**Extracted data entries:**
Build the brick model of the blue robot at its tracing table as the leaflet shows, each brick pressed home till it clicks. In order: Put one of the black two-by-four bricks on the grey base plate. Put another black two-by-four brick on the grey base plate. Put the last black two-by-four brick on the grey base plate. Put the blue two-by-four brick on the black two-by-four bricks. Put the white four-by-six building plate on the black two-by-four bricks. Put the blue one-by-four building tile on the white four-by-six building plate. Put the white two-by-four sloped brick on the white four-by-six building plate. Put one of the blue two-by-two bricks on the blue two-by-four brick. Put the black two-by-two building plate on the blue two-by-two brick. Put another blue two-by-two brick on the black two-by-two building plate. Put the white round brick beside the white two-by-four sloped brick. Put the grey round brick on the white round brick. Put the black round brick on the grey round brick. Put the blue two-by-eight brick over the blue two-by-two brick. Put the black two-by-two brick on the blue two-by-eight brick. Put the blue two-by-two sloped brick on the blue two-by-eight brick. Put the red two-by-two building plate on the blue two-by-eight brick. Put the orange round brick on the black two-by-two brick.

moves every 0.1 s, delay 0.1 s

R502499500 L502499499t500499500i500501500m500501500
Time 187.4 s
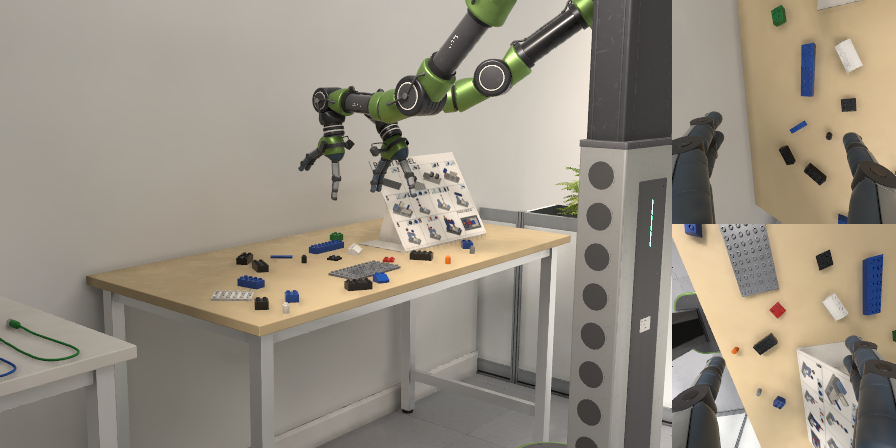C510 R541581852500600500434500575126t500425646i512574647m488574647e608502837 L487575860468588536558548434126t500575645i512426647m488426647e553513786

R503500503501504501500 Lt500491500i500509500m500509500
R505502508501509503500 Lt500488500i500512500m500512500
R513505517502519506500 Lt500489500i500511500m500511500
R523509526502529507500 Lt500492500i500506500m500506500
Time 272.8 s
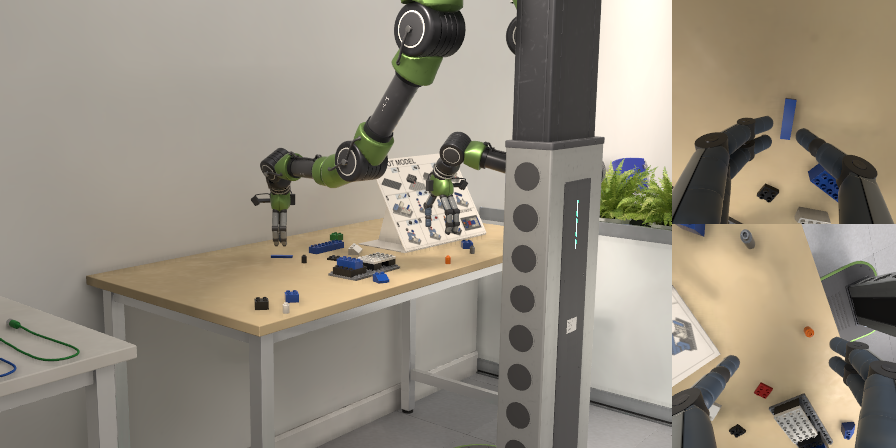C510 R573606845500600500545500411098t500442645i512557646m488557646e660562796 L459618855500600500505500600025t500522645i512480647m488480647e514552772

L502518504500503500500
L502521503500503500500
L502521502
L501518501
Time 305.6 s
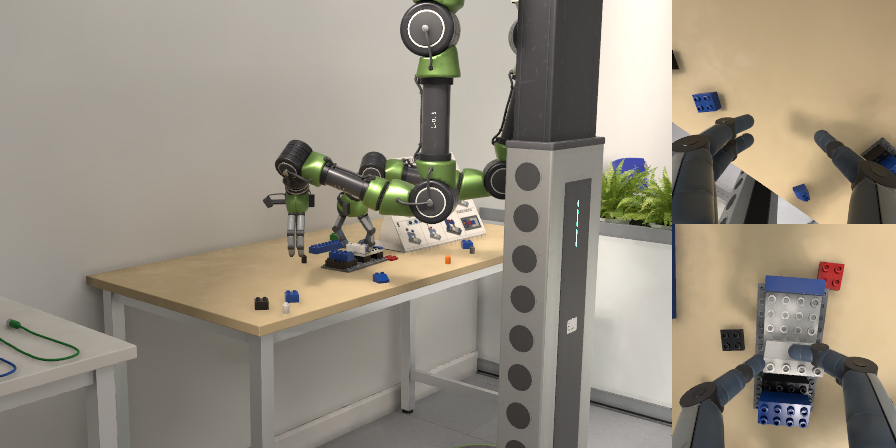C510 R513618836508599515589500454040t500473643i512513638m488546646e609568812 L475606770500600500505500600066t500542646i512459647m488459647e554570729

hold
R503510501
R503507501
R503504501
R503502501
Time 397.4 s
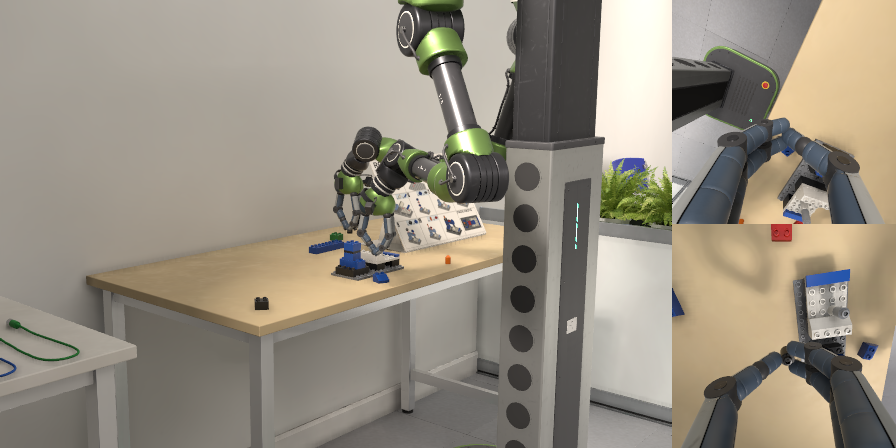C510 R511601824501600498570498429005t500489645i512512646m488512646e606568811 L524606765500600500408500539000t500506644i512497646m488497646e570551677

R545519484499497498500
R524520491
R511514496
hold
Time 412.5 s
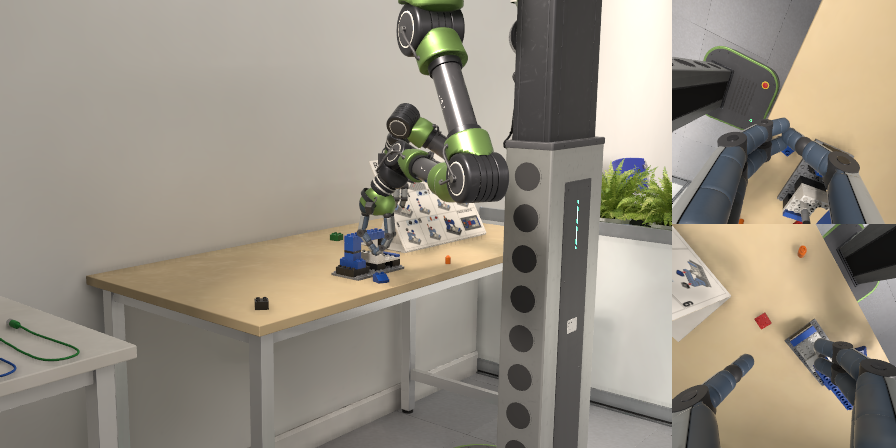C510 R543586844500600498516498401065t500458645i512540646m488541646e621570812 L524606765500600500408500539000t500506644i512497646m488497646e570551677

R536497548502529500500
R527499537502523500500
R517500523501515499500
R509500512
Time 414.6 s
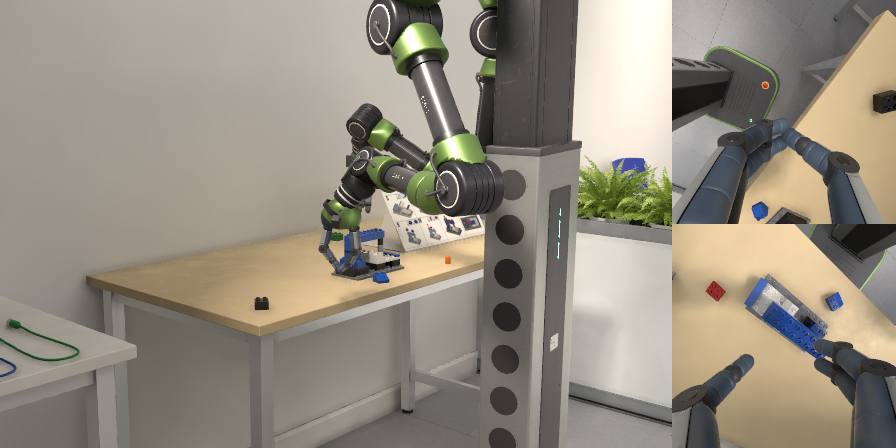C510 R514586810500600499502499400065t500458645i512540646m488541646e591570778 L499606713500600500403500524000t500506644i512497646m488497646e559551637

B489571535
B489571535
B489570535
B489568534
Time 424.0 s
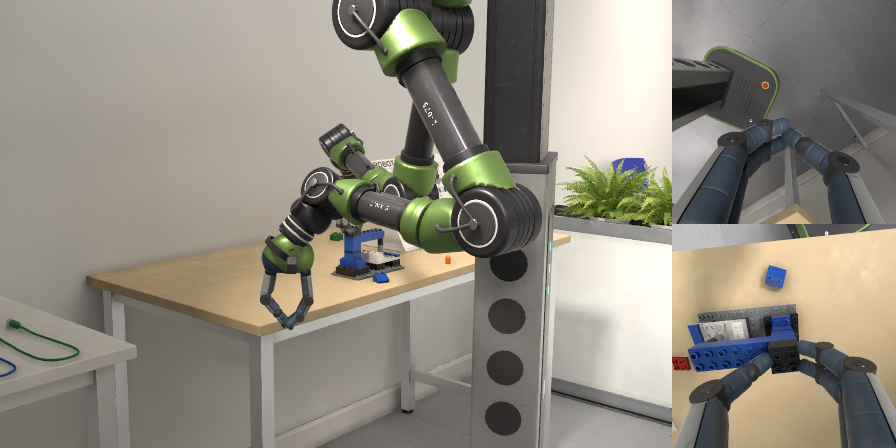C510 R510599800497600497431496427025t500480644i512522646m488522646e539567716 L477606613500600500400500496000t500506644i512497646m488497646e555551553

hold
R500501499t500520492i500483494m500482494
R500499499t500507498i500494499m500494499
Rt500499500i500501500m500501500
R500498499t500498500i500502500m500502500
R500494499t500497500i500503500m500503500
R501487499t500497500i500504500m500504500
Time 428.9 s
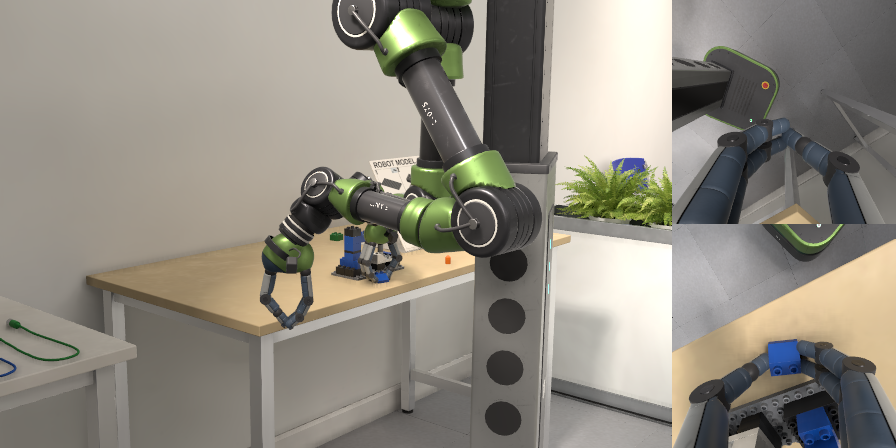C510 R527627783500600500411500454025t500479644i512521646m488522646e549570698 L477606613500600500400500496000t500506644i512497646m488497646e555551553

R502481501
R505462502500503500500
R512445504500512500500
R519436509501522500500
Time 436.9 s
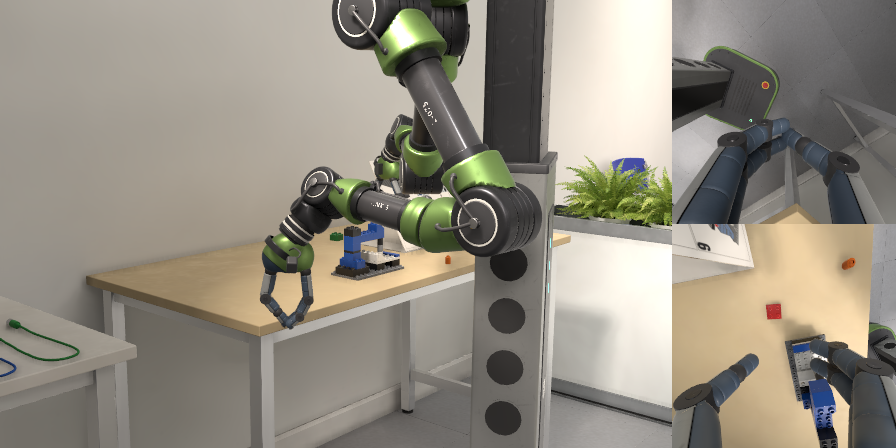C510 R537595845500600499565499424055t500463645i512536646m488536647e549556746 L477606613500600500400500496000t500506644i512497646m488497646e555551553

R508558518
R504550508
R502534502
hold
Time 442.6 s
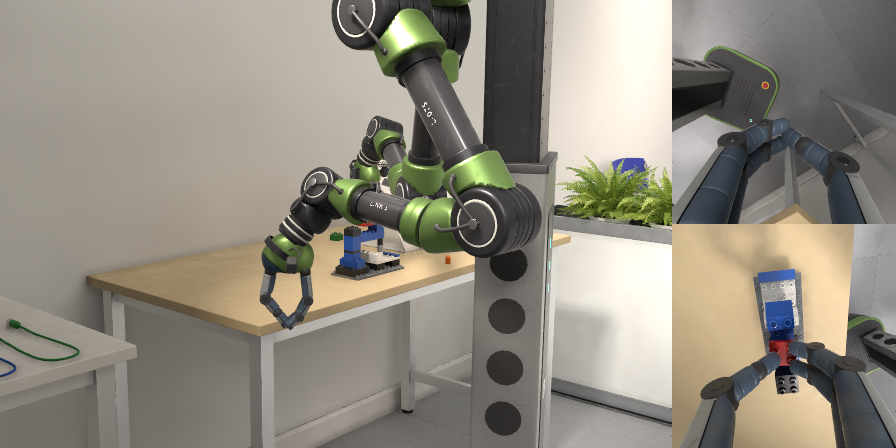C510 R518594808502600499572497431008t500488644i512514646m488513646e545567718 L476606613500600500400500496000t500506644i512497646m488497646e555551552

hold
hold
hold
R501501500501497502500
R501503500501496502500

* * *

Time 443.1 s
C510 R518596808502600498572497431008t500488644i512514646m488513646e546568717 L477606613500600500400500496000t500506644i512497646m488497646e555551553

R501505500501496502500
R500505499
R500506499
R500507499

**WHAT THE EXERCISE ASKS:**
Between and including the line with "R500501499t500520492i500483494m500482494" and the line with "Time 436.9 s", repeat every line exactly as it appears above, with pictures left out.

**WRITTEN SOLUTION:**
R500501499t500520492i500483494m500482494
R500499499t500507498i500494499m500494499
Rt500499500i500501500m500501500
R500498499t500498500i500502500m500502500
R500494499t500497500i500503500m500503500
R501487499t500497500i500504500m500504500
Time 428.9 s
C510 R527627783500600500411500454025t500479644i512521646m488522646e549570698 L477606613500600500400500496000t500506644i512497646m488497646e555551553

R502481501
R505462502500503500500
R512445504500512500500
R519436509501522500500
Time 436.9 s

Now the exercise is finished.